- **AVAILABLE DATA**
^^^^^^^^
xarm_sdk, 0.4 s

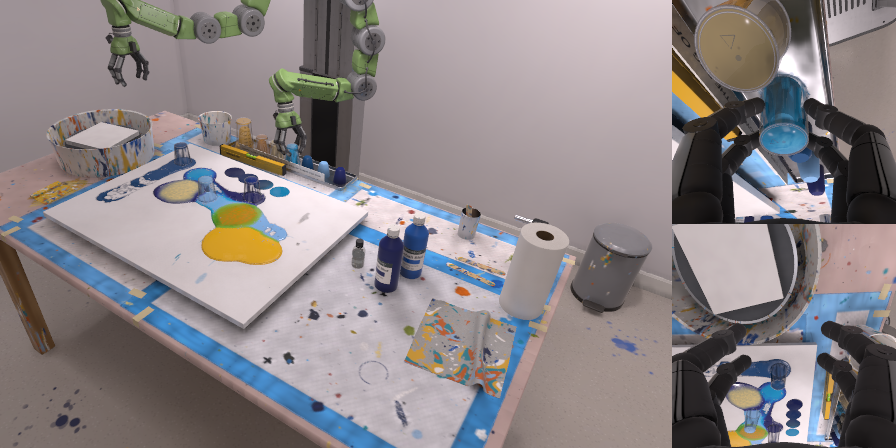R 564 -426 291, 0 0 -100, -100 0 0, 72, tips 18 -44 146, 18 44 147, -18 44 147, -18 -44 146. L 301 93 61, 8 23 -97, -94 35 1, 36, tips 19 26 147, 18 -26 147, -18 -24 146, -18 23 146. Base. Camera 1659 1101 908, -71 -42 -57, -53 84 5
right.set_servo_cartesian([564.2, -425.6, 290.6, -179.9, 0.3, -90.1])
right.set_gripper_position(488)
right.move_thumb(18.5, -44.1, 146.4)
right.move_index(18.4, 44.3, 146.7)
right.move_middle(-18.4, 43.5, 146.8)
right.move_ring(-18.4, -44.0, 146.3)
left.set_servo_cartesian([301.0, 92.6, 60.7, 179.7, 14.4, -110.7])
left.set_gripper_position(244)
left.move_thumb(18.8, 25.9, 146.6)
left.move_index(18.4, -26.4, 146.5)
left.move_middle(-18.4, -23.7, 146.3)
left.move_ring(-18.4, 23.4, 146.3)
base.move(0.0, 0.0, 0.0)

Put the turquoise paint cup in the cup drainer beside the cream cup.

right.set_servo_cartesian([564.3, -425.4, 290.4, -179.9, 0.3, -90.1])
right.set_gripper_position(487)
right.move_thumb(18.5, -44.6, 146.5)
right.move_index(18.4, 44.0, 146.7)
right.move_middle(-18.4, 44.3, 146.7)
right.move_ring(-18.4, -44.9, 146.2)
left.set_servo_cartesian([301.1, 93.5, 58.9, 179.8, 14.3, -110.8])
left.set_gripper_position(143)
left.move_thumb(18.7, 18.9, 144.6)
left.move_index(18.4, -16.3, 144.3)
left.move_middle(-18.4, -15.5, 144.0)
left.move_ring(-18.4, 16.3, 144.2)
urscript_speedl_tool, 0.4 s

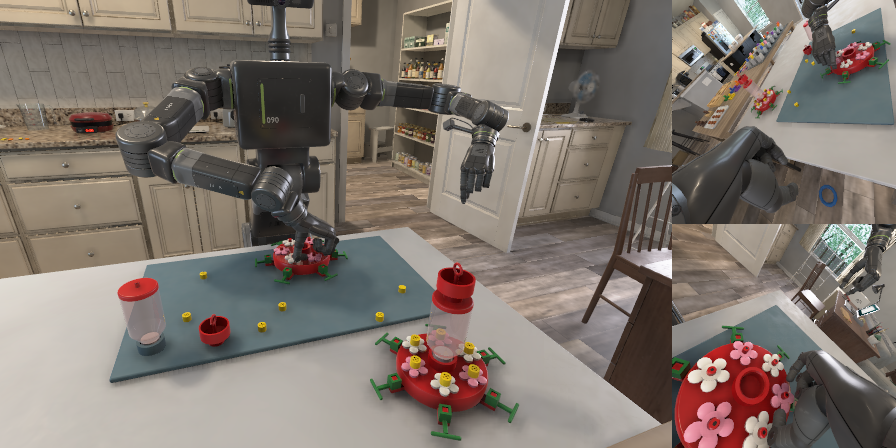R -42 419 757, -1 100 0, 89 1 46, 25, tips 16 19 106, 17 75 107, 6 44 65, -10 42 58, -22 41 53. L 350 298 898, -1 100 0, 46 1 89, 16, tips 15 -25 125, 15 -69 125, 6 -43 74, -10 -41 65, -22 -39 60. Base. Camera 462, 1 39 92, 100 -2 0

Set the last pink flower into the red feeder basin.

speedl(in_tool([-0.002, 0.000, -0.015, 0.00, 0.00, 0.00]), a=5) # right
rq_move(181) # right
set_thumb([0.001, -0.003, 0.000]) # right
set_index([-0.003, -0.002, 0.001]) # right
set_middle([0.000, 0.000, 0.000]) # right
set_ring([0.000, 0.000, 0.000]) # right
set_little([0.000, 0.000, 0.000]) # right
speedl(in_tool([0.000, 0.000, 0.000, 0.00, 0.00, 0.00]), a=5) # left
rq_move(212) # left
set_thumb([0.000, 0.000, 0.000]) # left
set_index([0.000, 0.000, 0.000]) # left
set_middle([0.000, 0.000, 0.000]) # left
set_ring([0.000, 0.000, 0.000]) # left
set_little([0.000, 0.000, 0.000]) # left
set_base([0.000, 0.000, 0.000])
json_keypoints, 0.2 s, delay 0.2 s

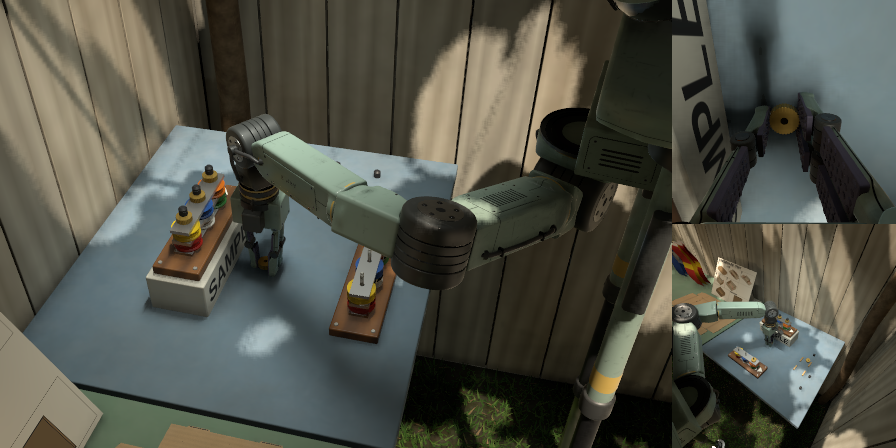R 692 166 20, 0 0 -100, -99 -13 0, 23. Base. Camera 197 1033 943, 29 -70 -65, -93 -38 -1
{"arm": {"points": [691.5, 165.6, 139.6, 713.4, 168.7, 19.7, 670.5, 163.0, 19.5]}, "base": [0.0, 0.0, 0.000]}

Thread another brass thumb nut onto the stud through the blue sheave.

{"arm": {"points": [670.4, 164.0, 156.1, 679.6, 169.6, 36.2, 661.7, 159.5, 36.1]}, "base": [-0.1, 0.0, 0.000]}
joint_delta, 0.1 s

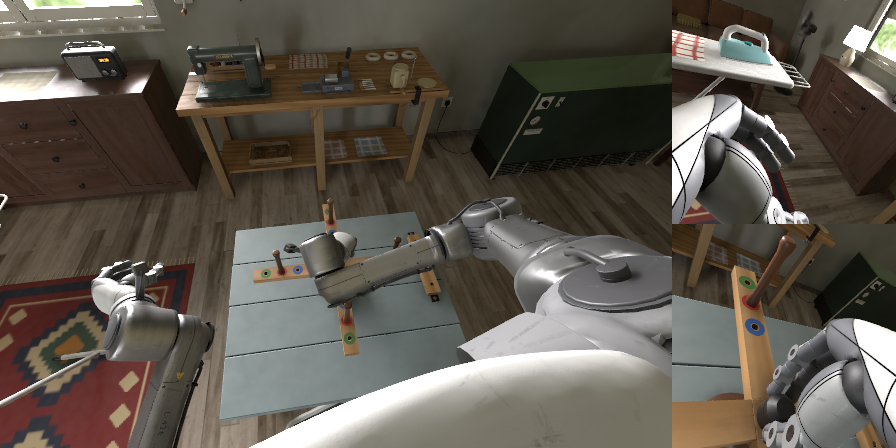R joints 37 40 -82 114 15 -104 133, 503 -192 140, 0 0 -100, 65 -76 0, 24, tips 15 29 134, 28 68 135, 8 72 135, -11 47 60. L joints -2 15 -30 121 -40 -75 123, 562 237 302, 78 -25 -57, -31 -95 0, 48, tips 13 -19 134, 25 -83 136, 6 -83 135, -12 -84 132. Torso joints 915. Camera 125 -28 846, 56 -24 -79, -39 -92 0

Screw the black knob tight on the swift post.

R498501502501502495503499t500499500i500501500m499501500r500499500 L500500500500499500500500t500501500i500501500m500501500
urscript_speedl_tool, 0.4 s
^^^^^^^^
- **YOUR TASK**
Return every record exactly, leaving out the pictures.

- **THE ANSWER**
xarm_sdk, 0.4 s

R 564 -426 291, 0 0 -100, -100 0 0, 72, tips 18 -44 146, 18 44 147, -18 44 147, -18 -44 146. L 301 93 61, 8 23 -97, -94 35 1, 36, tips 19 26 147, 18 -26 147, -18 -24 146, -18 23 146. Base. Camera 1659 1101 908, -71 -42 -57, -53 84 5
right.set_servo_cartesian([564.2, -425.6, 290.6, -179.9, 0.3, -90.1])
right.set_gripper_position(488)
right.move_thumb(18.5, -44.1, 146.4)
right.move_index(18.4, 44.3, 146.7)
right.move_middle(-18.4, 43.5, 146.8)
right.move_ring(-18.4, -44.0, 146.3)
left.set_servo_cartesian([301.0, 92.6, 60.7, 179.7, 14.4, -110.7])
left.set_gripper_position(244)
left.move_thumb(18.8, 25.9, 146.6)
left.move_index(18.4, -26.4, 146.5)
left.move_middle(-18.4, -23.7, 146.3)
left.move_ring(-18.4, 23.4, 146.3)
base.move(0.0, 0.0, 0.0)

Put the turquoise paint cup in the cup drainer beside the cream cup.

right.set_servo_cartesian([564.3, -425.4, 290.4, -179.9, 0.3, -90.1])
right.set_gripper_position(487)
right.move_thumb(18.5, -44.6, 146.5)
right.move_index(18.4, 44.0, 146.7)
right.move_middle(-18.4, 44.3, 146.7)
right.move_ring(-18.4, -44.9, 146.2)
left.set_servo_cartesian([301.1, 93.5, 58.9, 179.8, 14.3, -110.8])
left.set_gripper_position(143)
left.move_thumb(18.7, 18.9, 144.6)
left.move_index(18.4, -16.3, 144.3)
left.move_middle(-18.4, -15.5, 144.0)
left.move_ring(-18.4, 16.3, 144.2)
urscript_speedl_tool, 0.4 s

R -42 419 757, -1 100 0, 89 1 46, 25, tips 16 19 106, 17 75 107, 6 44 65, -10 42 58, -22 41 53. L 350 298 898, -1 100 0, 46 1 89, 16, tips 15 -25 125, 15 -69 125, 6 -43 74, -10 -41 65, -22 -39 60. Base. Camera 462, 1 39 92, 100 -2 0

Set the last pink flower into the red feeder basin.

speedl(in_tool([-0.002, 0.000, -0.015, 0.00, 0.00, 0.00]), a=5) # right
rq_move(181) # right
set_thumb([0.001, -0.003, 0.000]) # right
set_index([-0.003, -0.002, 0.001]) # right
set_middle([0.000, 0.000, 0.000]) # right
set_ring([0.000, 0.000, 0.000]) # right
set_little([0.000, 0.000, 0.000]) # right
speedl(in_tool([0.000, 0.000, 0.000, 0.00, 0.00, 0.00]), a=5) # left
rq_move(212) # left
set_thumb([0.000, 0.000, 0.000]) # left
set_index([0.000, 0.000, 0.000]) # left
set_middle([0.000, 0.000, 0.000]) # left
set_ring([0.000, 0.000, 0.000]) # left
set_little([0.000, 0.000, 0.000]) # left
set_base([0.000, 0.000, 0.000])
json_keypoints, 0.2 s, delay 0.2 s

R 692 166 20, 0 0 -100, -99 -13 0, 23. Base. Camera 197 1033 943, 29 -70 -65, -93 -38 -1
{"arm": {"points": [691.5, 165.6, 139.6, 713.4, 168.7, 19.7, 670.5, 163.0, 19.5]}, "base": [0.0, 0.0, 0.000]}

Thread another brass thumb nut onto the stud through the blue sheave.

{"arm": {"points": [670.4, 164.0, 156.1, 679.6, 169.6, 36.2, 661.7, 159.5, 36.1]}, "base": [-0.1, 0.0, 0.000]}
joint_delta, 0.1 s

R joints 37 40 -82 114 15 -104 133, 503 -192 140, 0 0 -100, 65 -76 0, 24, tips 15 29 134, 28 68 135, 8 72 135, -11 47 60. L joints -2 15 -30 121 -40 -75 123, 562 237 302, 78 -25 -57, -31 -95 0, 48, tips 13 -19 134, 25 -83 136, 6 -83 135, -12 -84 132. Torso joints 915. Camera 125 -28 846, 56 -24 -79, -39 -92 0

Screw the black knob tight on the swift post.

R498501502501502495503499t500499500i500501500m499501500r500499500 L500500500500499500500500t500501500i500501500m500501500
urscript_speedl_tool, 0.4 s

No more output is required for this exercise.